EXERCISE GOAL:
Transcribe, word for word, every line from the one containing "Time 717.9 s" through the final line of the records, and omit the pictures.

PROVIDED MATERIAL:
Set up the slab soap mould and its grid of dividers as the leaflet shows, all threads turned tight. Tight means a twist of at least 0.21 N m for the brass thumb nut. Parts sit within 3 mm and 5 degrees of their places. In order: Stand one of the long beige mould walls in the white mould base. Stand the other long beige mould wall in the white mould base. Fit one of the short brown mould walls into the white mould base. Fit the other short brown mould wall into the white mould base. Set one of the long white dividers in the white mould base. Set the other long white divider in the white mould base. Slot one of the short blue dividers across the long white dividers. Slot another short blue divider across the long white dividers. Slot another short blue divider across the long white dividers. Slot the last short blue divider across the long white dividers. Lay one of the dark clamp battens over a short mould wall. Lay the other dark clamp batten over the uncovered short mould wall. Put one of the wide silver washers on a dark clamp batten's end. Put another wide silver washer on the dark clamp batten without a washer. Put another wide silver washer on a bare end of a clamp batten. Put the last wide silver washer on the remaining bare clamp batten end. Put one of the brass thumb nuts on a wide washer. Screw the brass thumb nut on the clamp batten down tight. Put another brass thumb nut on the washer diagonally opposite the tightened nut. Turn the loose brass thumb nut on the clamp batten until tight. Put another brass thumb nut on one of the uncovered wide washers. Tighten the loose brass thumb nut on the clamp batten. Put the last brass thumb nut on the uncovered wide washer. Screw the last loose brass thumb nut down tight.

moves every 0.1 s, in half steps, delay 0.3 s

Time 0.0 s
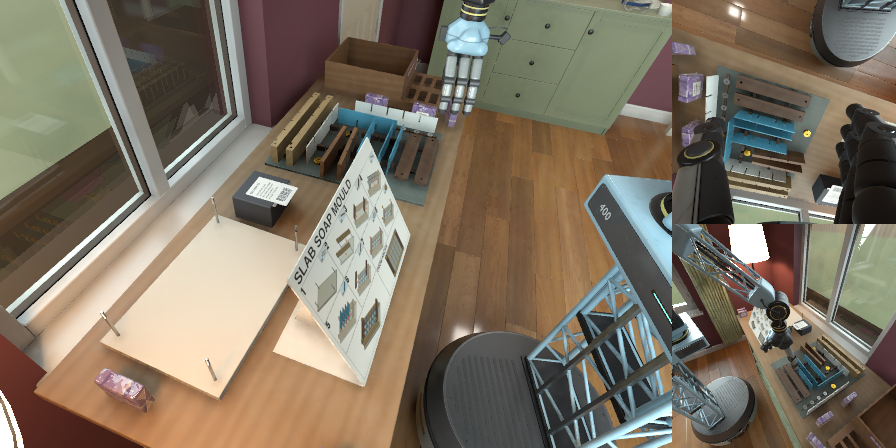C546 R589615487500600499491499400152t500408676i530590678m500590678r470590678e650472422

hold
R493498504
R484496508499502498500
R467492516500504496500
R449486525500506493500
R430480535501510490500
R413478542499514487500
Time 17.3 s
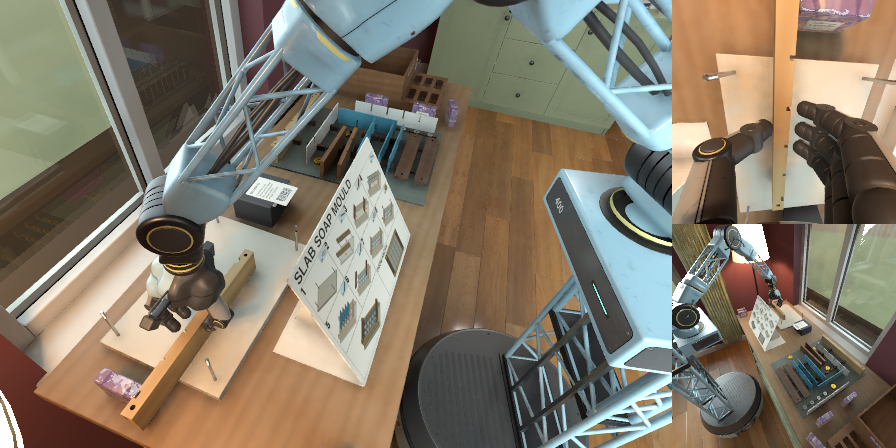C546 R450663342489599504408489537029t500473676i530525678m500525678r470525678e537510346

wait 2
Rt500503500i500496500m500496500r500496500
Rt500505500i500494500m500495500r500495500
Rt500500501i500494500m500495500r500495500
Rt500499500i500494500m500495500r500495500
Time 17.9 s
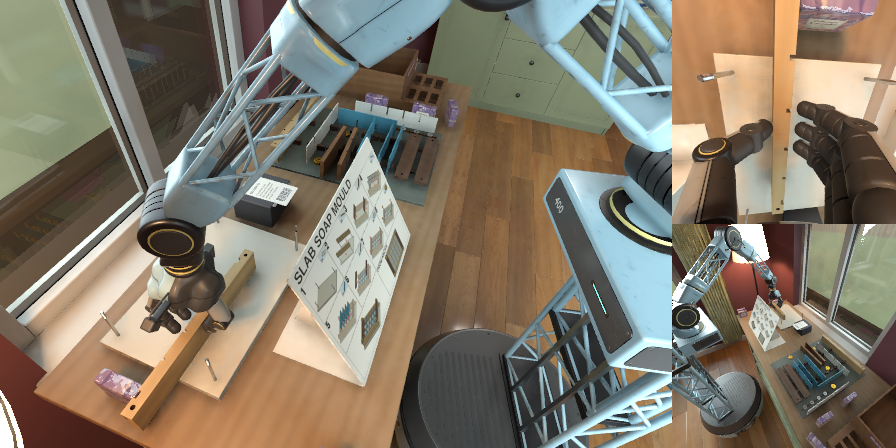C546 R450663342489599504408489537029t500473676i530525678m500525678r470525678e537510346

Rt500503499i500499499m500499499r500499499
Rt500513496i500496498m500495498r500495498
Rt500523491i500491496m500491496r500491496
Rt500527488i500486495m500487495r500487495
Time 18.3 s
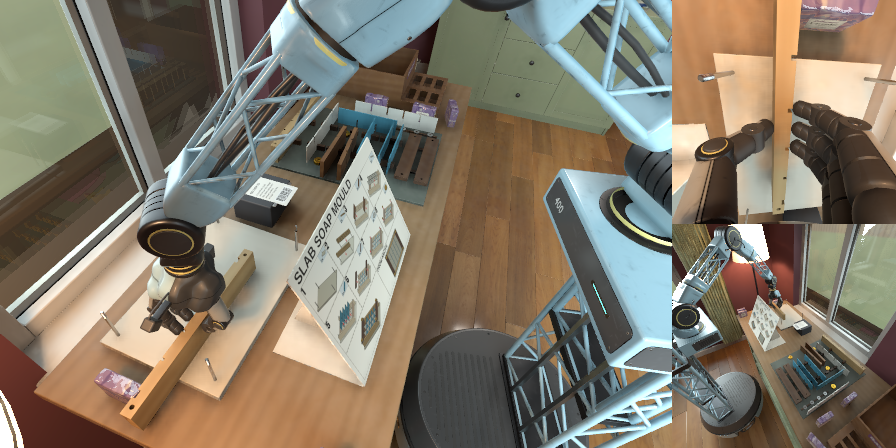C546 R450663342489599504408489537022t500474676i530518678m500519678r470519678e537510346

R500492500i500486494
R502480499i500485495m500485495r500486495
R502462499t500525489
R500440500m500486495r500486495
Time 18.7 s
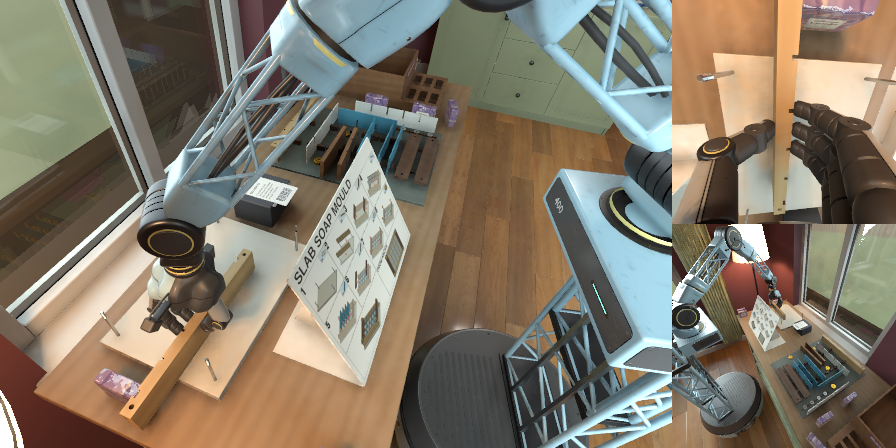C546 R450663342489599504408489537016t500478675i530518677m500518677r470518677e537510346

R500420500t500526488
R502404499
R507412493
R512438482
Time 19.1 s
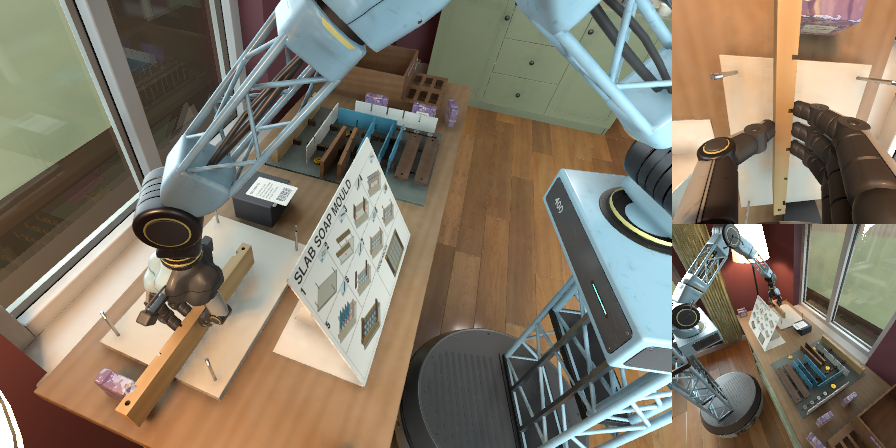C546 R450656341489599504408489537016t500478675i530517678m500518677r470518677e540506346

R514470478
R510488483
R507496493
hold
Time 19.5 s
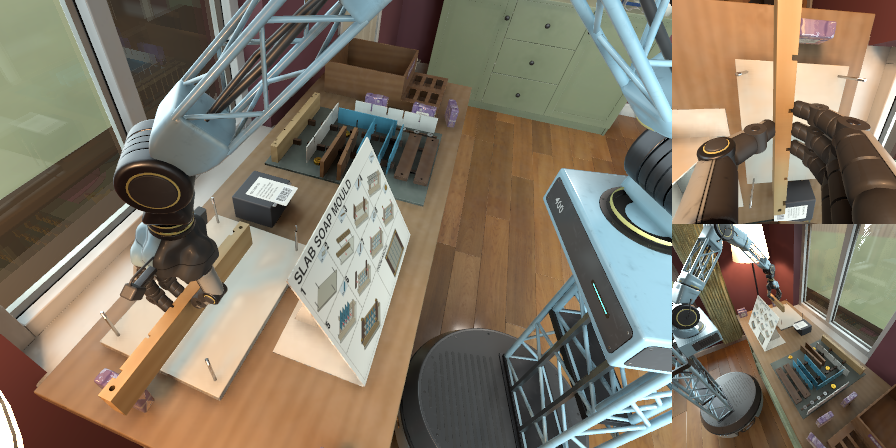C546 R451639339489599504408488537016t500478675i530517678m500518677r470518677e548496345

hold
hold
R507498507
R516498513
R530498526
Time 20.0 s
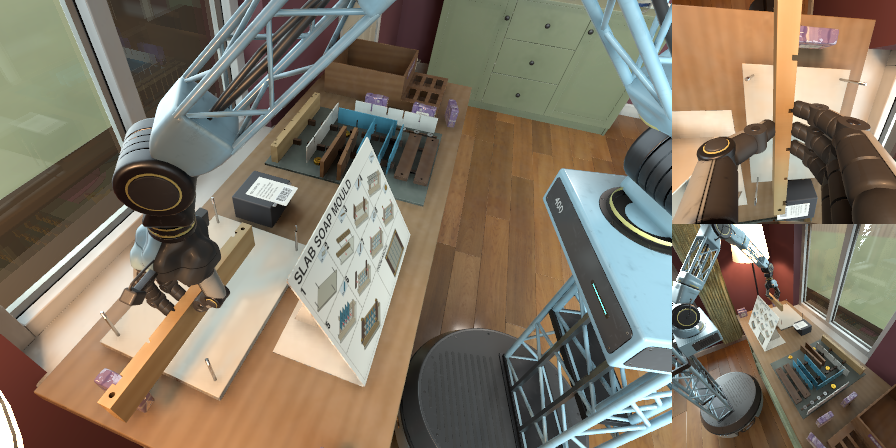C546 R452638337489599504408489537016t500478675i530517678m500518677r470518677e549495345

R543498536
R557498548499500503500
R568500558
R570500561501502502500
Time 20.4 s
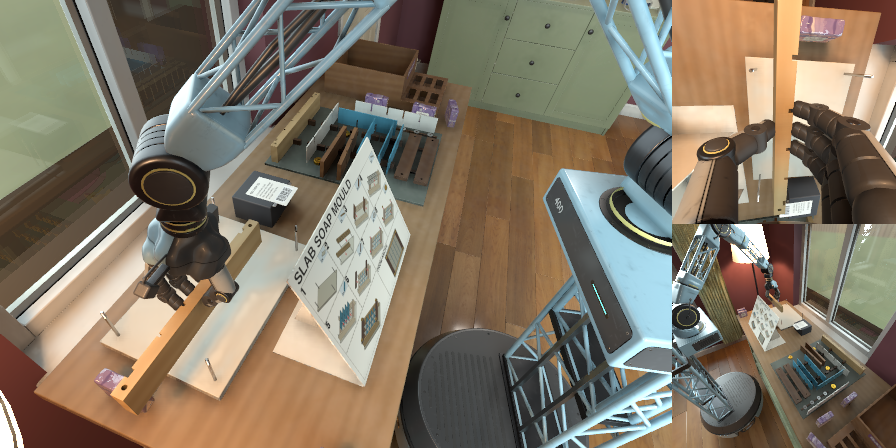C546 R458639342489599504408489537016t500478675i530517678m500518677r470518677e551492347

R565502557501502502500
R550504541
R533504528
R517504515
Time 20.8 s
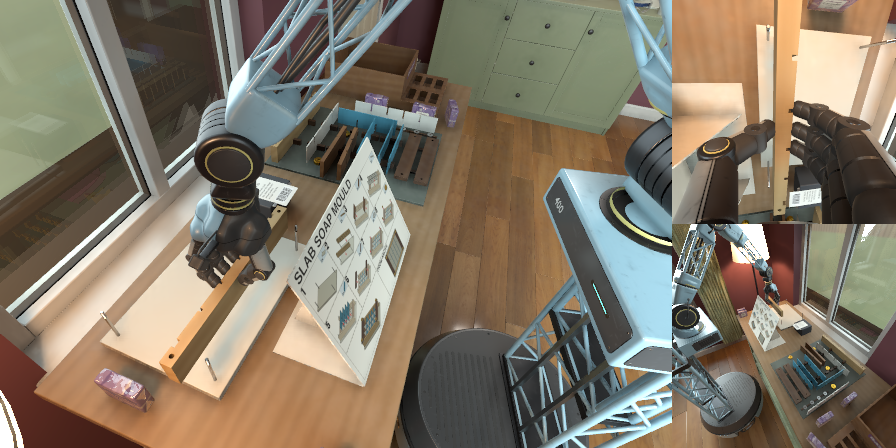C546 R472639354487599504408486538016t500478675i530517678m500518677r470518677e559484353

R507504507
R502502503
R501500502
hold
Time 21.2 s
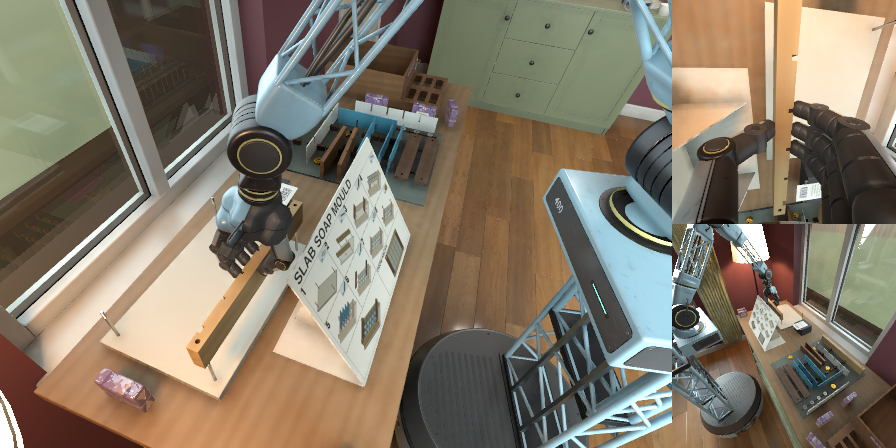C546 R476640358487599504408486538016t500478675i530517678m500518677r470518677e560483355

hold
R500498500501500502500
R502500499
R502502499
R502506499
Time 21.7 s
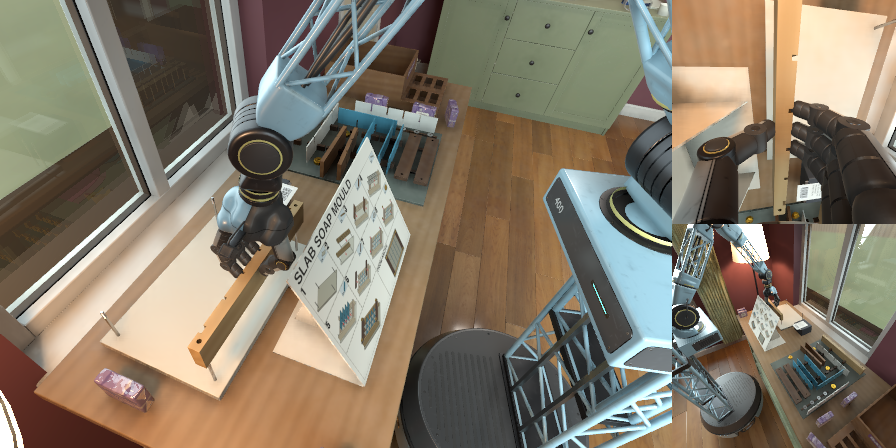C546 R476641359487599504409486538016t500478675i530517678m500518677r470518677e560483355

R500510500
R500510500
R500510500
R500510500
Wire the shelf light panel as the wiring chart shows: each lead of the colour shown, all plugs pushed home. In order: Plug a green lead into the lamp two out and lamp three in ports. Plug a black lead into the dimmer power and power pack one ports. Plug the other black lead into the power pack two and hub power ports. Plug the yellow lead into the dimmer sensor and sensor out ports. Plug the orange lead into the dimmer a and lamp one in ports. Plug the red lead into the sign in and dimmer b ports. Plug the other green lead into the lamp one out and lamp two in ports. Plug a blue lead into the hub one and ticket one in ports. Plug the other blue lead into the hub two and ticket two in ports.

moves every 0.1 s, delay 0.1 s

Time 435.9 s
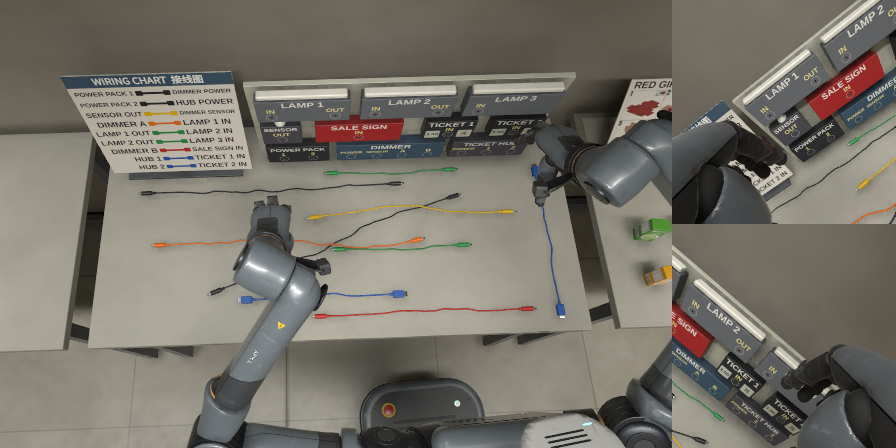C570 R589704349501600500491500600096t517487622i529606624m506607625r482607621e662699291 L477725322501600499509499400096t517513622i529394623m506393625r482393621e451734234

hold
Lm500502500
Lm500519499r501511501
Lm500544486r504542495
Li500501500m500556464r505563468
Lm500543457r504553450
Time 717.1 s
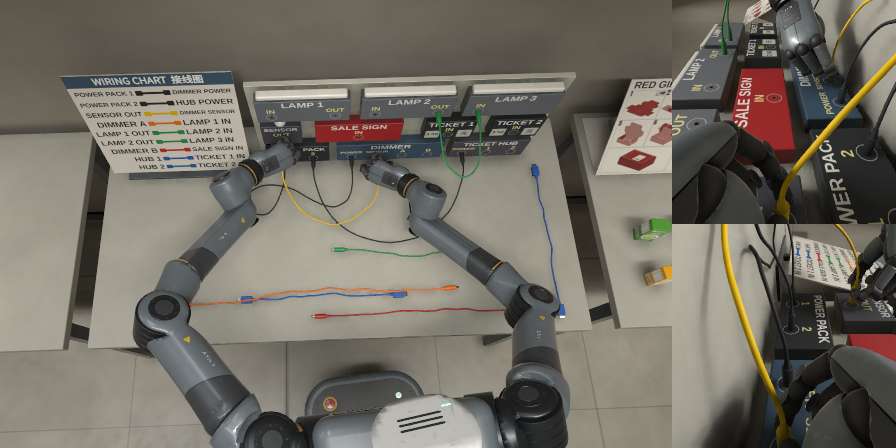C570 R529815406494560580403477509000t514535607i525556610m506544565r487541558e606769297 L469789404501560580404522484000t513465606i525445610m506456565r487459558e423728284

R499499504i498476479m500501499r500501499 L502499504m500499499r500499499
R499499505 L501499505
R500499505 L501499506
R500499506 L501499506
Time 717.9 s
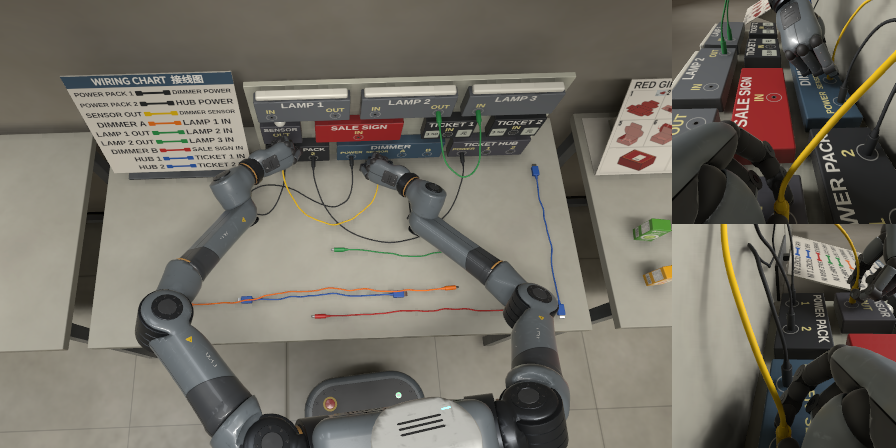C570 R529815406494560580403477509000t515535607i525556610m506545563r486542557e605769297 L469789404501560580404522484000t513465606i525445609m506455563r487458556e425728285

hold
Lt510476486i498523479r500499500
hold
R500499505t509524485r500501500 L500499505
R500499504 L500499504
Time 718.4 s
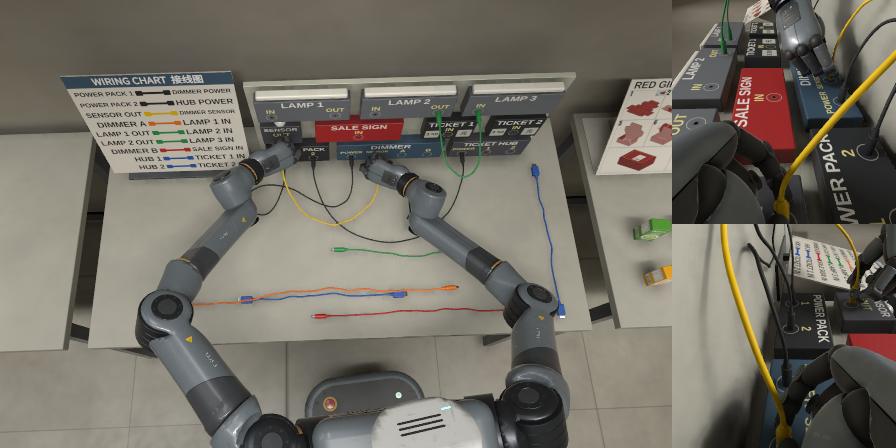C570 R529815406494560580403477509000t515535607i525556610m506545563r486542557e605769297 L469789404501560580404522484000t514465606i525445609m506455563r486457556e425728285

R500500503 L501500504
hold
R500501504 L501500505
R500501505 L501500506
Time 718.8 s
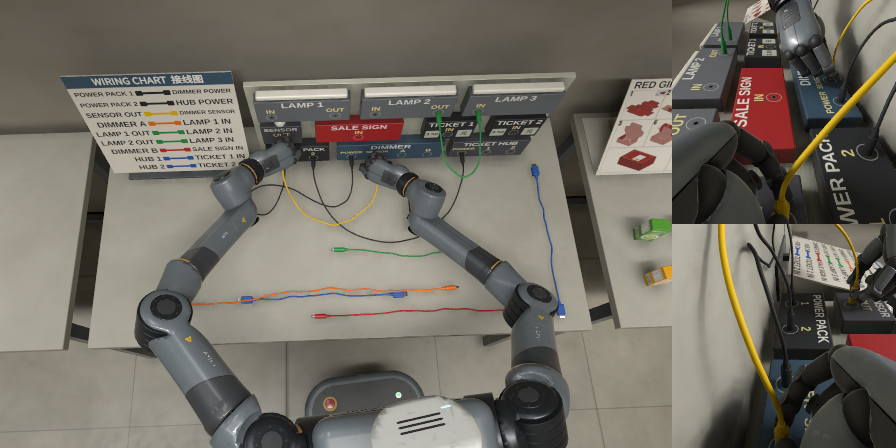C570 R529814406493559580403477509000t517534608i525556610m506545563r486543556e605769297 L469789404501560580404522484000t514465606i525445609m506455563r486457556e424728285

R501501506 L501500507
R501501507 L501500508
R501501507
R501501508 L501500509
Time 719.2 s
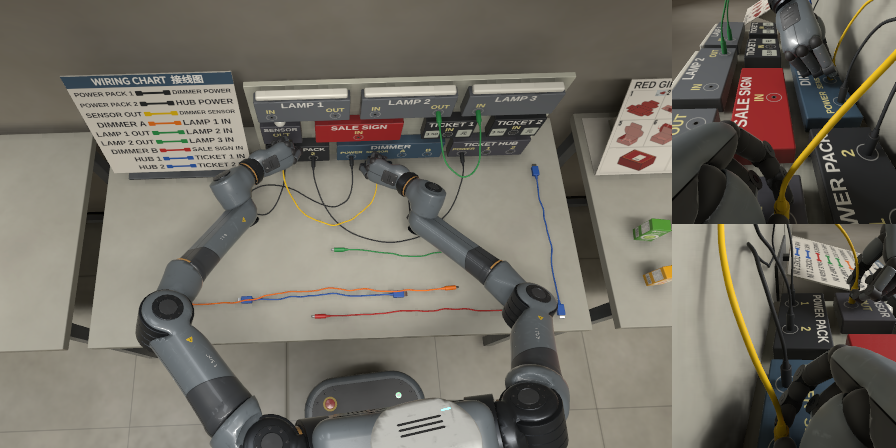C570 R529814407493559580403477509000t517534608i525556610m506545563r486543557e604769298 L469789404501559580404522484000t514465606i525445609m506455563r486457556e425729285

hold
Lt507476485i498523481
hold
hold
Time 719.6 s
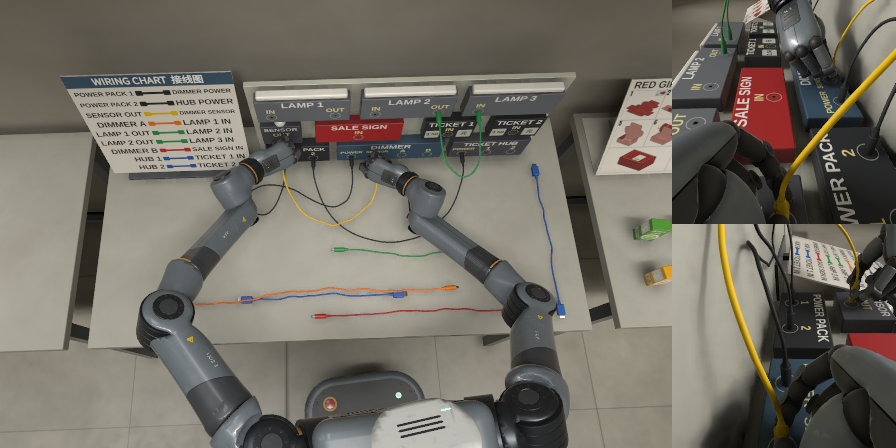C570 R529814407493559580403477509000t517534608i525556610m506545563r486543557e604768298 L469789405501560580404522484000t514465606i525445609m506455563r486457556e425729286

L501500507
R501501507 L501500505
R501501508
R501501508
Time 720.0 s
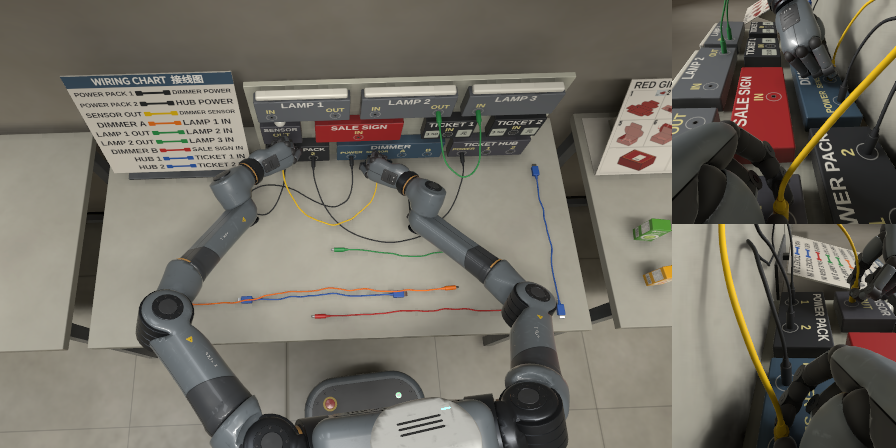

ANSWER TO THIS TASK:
Time 717.9 s
C570 R529815406494560580403477509000t515535607i525556610m506545563r486542557e605769297 L469789404501560580404522484000t513465606i525445609m506455563r487458556e425728285

hold
Lt510476486i498523479r500499500
hold
R500499505t509524485r500501500 L500499505
R500499504 L500499504
Time 718.4 s
C570 R529815406494560580403477509000t515535607i525556610m506545563r486542557e605769297 L469789404501560580404522484000t514465606i525445609m506455563r486457556e425728285

R500500503 L501500504
hold
R500501504 L501500505
R500501505 L501500506
Time 718.8 s
C570 R529814406493559580403477509000t517534608i525556610m506545563r486543556e605769297 L469789404501560580404522484000t514465606i525445609m506455563r486457556e424728285

R501501506 L501500507
R501501507 L501500508
R501501507
R501501508 L501500509
Time 719.2 s
C570 R529814407493559580403477509000t517534608i525556610m506545563r486543557e604769298 L469789404501559580404522484000t514465606i525445609m506455563r486457556e425729285

hold
Lt507476485i498523481
hold
hold
Time 719.6 s
C570 R529814407493559580403477509000t517534608i525556610m506545563r486543557e604768298 L469789405501560580404522484000t514465606i525445609m506455563r486457556e425729286

L501500507
R501501507 L501500505
R501501508
R501501508
Time 720.0 s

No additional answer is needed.